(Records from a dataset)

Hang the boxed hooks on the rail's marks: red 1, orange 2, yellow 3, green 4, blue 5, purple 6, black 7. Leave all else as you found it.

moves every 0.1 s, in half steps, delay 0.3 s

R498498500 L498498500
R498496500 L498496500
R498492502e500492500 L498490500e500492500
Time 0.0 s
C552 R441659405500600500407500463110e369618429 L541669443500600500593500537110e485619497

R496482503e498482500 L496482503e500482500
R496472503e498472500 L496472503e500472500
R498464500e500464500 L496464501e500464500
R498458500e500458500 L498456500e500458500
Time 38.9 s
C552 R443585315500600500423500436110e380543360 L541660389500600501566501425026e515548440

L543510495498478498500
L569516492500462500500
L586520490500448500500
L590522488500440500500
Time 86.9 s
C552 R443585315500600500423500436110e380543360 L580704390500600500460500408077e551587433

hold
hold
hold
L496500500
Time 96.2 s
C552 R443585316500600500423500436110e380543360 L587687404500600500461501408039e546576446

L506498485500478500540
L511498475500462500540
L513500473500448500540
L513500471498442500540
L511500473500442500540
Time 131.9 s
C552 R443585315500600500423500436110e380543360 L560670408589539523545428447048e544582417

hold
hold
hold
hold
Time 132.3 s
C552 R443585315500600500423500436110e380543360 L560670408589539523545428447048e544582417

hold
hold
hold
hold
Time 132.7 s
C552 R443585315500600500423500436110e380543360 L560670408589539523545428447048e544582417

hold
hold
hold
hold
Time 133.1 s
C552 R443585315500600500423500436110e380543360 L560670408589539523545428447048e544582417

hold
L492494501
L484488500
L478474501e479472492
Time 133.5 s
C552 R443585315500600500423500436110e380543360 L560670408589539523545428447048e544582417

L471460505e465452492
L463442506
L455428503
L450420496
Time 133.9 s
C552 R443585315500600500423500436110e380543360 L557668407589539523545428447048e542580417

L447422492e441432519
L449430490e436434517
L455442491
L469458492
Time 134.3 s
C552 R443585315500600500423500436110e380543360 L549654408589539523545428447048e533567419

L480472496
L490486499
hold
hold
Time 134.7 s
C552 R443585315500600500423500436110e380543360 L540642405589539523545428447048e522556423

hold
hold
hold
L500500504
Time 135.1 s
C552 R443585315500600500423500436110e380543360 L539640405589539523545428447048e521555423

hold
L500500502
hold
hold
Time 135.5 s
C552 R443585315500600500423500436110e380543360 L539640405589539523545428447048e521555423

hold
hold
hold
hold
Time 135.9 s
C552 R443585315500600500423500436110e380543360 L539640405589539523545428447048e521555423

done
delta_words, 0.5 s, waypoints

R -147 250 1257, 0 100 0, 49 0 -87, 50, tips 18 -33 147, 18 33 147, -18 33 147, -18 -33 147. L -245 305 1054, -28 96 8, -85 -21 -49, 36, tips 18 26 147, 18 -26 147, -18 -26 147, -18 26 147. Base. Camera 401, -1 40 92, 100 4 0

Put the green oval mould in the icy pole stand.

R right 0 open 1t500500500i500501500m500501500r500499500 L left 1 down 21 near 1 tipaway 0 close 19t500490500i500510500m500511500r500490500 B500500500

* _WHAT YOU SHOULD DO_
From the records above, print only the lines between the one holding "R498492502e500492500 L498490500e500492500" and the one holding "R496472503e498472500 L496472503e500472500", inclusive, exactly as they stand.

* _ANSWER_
R498492502e500492500 L498490500e500492500
Time 0.0 s
C552 R441659405500600500407500463110e369618429 L541669443500600500593500537110e485619497

R496482503e498482500 L496482503e500482500
R496472503e498472500 L496472503e500472500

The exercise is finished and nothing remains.